7.1 Growth accounting equation
Cobb-Douglas production function: \[Y_t = A_tK_t^\beta L_t^{1-\beta}\] where
- \(Y\) is total output
- \(A\) is total factor productivity
- \(K\) is the capital stock
- \(L\) is the number of hours worked
- \(\beta\) is the elasticity of output with respect to capital (elasticity of capital).
Growth accounting equation: \[g_Y = g_A + \beta g_K + (1-\beta)g_L \] where
- We will assume an elasticity of output with respect to capital equal to 0.3 (unless otherwise stated).
- We will estimate \(g_Y\), \(g_K\) and \(g_L\) using the following data in the Penn World Tables.

- \(g_A\) is not directly observable but can be estimated as the residual of the growth accounting equation: \[g_A = g_Y - \beta g_K - (1-\beta)g_L \] Note that the PWT database does contain an estimated series of TFP (denoted “ctfp” and “rtfpna”), but we will ignore them for the purpose of this exercise, which is to understand how such a series can be constructed using National Accounts data.
7.2 Variable selection and transformation
- Extract the relevant variables in a new sheet:

- Construct the total number of hours worked (“hours”) by multiplying the number of persons engaged (in millions) (“emp”) by the average number of hours worked per persons engaged (“avh”). This will be the labour input variable (“L”).

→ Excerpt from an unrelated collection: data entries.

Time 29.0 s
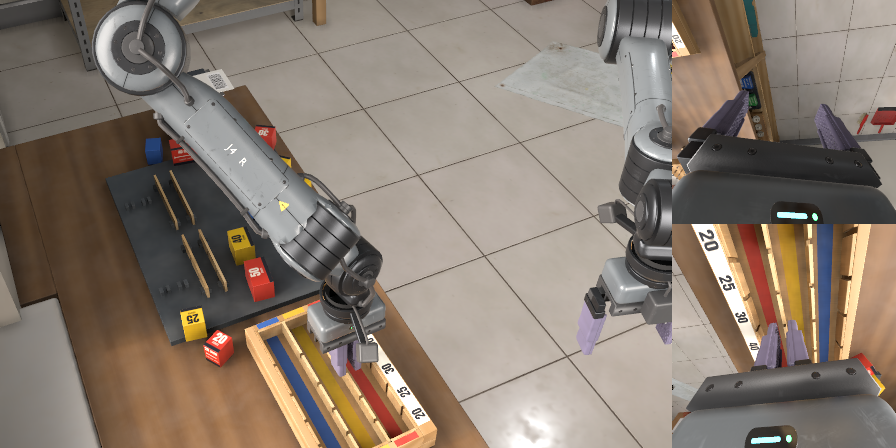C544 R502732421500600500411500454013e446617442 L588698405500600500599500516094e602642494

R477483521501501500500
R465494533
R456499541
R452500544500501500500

7.3 Results: annual decompositions
In this section, we will construct the growth rate of total factor productivity, \(g_A\), decompose the growth rate of GDP, \(g_Y\), into the contribution of capital accumulation, \(\beta g_K\), the contribution of hours worked, \((1-\beta)g_L\), and the contribution of TFP growth, \(g_A\), and show how to present the results effectively.
- Calculate the annual growth rate of output, the capital stock and hours worked using the formula for the growth rate of variable \(x\): \(g_{x,t} = \frac{x_t}{x_{t-1}} - 1\) (see section 3.2 for how to calculate growth rates).

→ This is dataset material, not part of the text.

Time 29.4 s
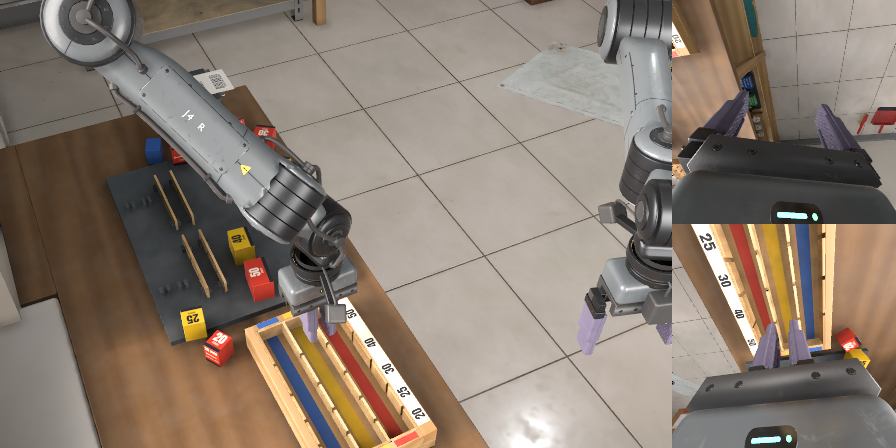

Alternatively you may use the formula using the logarithmic approximation to calculate growth rates (see Section 3.3.).
Calculate the TFP growth rate (\(g_A\)) as the residual of the growth accounting equation: \[g_A = g_Y - 0.3g_K - 0.7g_L\]

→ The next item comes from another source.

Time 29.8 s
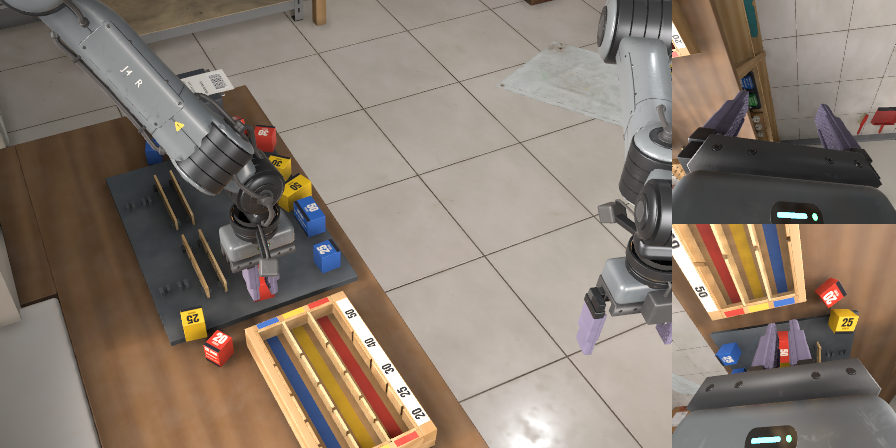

Calculate the contribution of each factor to the growth of output:
- capital accumulation: \(\beta g_K = 0.3g_K\)
- hours worked: \((1-\beta)g_L = 0.7g_L\)

- Plot the results (see Section 5 for how to create and format a line plot)

7.4 Results: average decompositions
Sometimes, it will be informative to decompose the average growth rates of output over long periods of time (decades), removing the effects of short-run fluctuations and allowing the analysis to focus on long-run trends.
Identify meaningful subperiods either using a plot of the natural logarithm to identify turning points in the growth experience of a country or based on significant country specific events (eg the fall of the Berlin wall and the reunification in Germany in 1990) or based on significant world events (eg the slowdown in productivity growth in developed economies in the early 1970s). In this example, we will decompose the growth of UK output over the full sample period (1950-2019) and over 3 subperiods (1950-1973, 1973-2007, 2007-2019).
Select the data by hiding the irrelevant rows:

- Calculate the average growth rate of output, capital and labour over the full sample period and each subperiod using the formula for the compound average growth rate of variable \(x\): \(g_{x,t-s} = \left(\frac{x_s}{x_{t}}\right)^{\frac{1}{s-t}} - 1\) or its logarithmic approximation (see section 6.1 for how to calculate compound annual growth rates).

- Calculate average growth rates of TFP and the contributions of capital and labour to the growth of output using the growth accounting equation.

- Present the results in a table, a column chart or any other chart you find useful to convey the information.